Sarah sent a copy to Cebà, who did nothing in her defense, but tried again to convert her to Christianity; when he was unsuccessful, he broke off all contact with her. Bonifacio, for his part, responded to their manifesto with new accusations. Sarah Copia suddenly saw herself as a protagonist and a victim in a theological-philosophical dispute in which it was no longer about a single doctrine, but about a fundamental debate about Jewish and Christian beliefs.
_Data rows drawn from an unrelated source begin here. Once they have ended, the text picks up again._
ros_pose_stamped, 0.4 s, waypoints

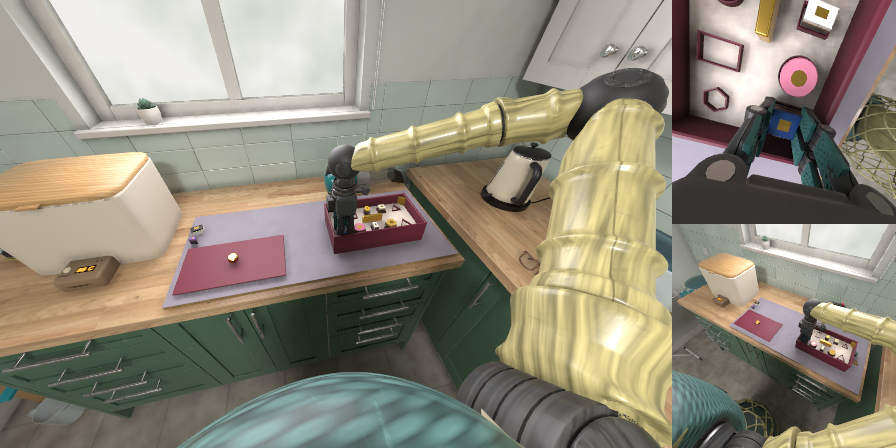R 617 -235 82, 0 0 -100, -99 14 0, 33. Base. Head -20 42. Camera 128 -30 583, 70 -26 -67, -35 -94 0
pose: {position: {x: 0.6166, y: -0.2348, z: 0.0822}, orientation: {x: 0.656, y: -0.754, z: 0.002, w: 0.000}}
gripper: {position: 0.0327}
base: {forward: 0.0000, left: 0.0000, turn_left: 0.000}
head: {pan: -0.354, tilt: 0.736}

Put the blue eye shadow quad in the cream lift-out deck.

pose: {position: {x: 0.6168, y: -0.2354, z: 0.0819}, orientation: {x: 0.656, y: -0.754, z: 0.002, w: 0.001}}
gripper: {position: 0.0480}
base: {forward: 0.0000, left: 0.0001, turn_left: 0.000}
In 1623, Cebà's share of the correspondence appeared in a Milanese publisher, Sarah Copia's letters remained unprinted.

dig

Sarah Copia's grave is in the Jewish cemetery on Venice Lido . The inscription, carved in Hebrew script, is traditionally attributed to Leone da Modena. It was translated into Italian in the 19th century by Moisè Soave (1820–1882).
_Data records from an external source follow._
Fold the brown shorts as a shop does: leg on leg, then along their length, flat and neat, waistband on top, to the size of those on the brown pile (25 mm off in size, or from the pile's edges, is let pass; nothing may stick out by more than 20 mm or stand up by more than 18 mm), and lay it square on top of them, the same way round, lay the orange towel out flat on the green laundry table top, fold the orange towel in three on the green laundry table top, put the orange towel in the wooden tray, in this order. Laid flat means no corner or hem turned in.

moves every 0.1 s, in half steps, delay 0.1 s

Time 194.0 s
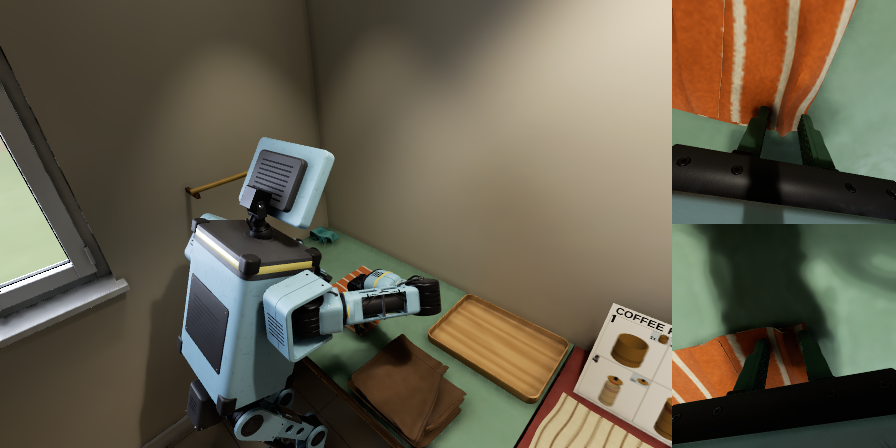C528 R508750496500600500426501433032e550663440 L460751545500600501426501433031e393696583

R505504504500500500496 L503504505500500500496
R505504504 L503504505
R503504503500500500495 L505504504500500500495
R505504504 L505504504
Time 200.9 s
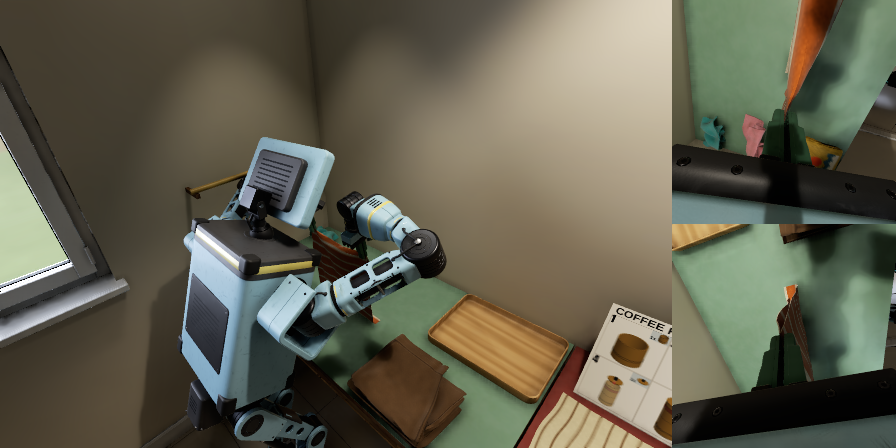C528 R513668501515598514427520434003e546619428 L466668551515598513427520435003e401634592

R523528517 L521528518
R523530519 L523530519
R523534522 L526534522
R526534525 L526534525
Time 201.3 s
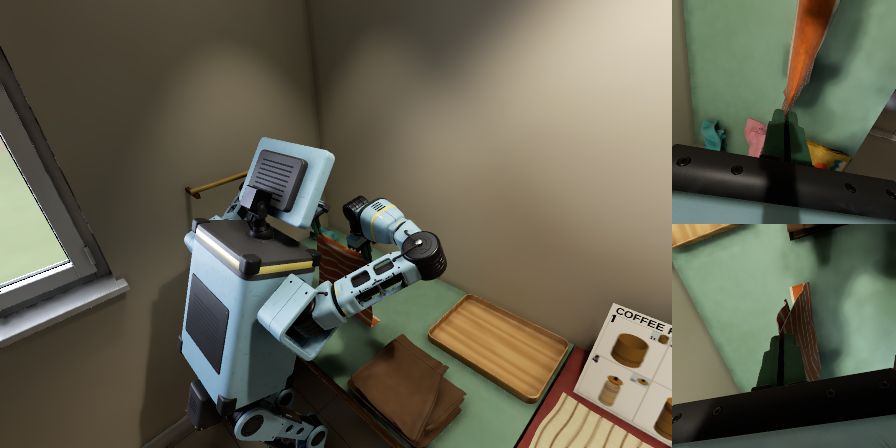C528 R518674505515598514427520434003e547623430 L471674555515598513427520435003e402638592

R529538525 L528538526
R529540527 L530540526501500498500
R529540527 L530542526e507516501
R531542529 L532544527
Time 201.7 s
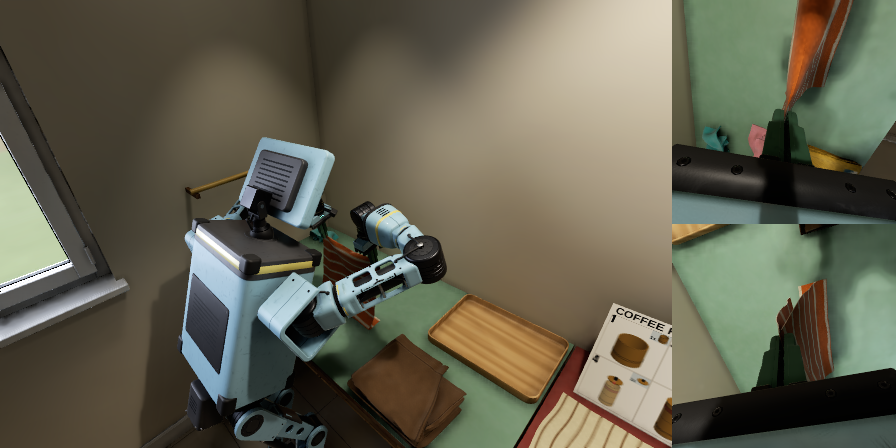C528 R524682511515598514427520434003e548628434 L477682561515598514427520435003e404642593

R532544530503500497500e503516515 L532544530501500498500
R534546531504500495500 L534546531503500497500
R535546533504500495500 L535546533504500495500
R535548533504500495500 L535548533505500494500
Questa è la lapide della distinta
Signora Sara Moglie del vivente
Jacobbe Sullam
L'angelo sterminatore saetto il dardo
ferendo mortalemento la Sara
Saggia fra le moglie, appoggio ai derelitti
Il tapino trovava in lei una compgna, un'amica
Se al presente e data irreparabildmente agli insetti
nel di predistinato dira il buon Dio:
Torna, torna o Sulamita.
Cessava di vivere il giorno seste (venerdi)
5 adar 5401 dell'era ebraica
L'anima sua possa godere l'eterna beatitudine

translated

This is the gravestone of certain
Signora Sara wife of the living
Jacobbe Sullam
The strangling angel threw the dice
Sara fatally aptly
wise among women, support the abandoned
The needy found in her a companion, a friend
Even though she was now irrevocably prey of worms [insects ] is
After the predestination, the good God will say:
Come back, come back, O Sulamith.
She ceased to live on the sixth day (Friday) of
Adar
5th Hebrew time, may your soul enjoy eternal bliss

Editions of works and contemporary sources

  • Jewish Poet and Intellectual in Seventeenth-Century Venice: The Works of Sarra Copia Sulam in Verse and Prose. Along with Writings of Her Contemporari. Series: The Other Voice in Early Modern Europe. Edited by Don Harran. Chicago University Press 2009 ISBN 0-226-77989-0
  • Baldassare Bonifacio: Dell'immortalità dell'anima. Pinelli, Venice 1621

Literature (selection)

  • Heinrich Graetz History of the Jews. Vol. 10. Leipzig 1868
  • Ernest David: Sara Copia Sullam, une Héroïne Juive au XVIIe Siècle. Paris 1877
  • Nahida Ruth Lazarus (Nahide Hemy): The Jewish woman. 3. Edition. Sullam, Berlin 1896, pp. 170 ff., Archive.org
  • Meyer Kayserling : The Jewish Women in History, Literature and Art. 1879. books.google.de
  • Hannah Karminski : Jewish-religious women's culture, in Emmy Wolff: generations of women in pictures. Herbig, Berlin 1928, pp. 163–172 (Sullam pp. 165f.)
  • Riccardo Calimani : Storia del ghetto di Venezia. Milano 1995 ISBN 88-04-49884-6 . Cape. 15: Sara Coppio Sullam, la poetessa. Pp. 193-199
  • Barbara H. Whitehead: Jewish Women and Family Life, Inside and Outside the Ghetto . In: The Jews of Early Modern Venice. Ed. Robert C. Davis and Benjamin Ravid, Baltimore 2001, pp. 143-165

Web links (selection)

Individual evidence

  1. ^ Dizionario Biografico degli Italiani . Treccani, Vol. 28, 1983.
  2. Hannah Karminski, op.cit., P. 165
  3. ^ Diana Mary Robin, Anne R. Larsen, Carole Levin: Encyclopedia of Women in the Renaissance: Italy, France, and England . 2007, p. 97
  4. Balthasar Bonifacio wanted to make a career, which he succeeded; he became bishop of Capodistria
  5. Manifesto di Sarra Copia Sulam hebrea Nel quale è da lei riprovate, e detestata l'opinione negante l'Immortalità dell'Anima, falsemente attribuitale da Sig. Baldassare Bonifacio
  6. Longer German excerpt from Karminski 1928, p. 166. Sullam writes: My religion commands me to have pity on your simplicity.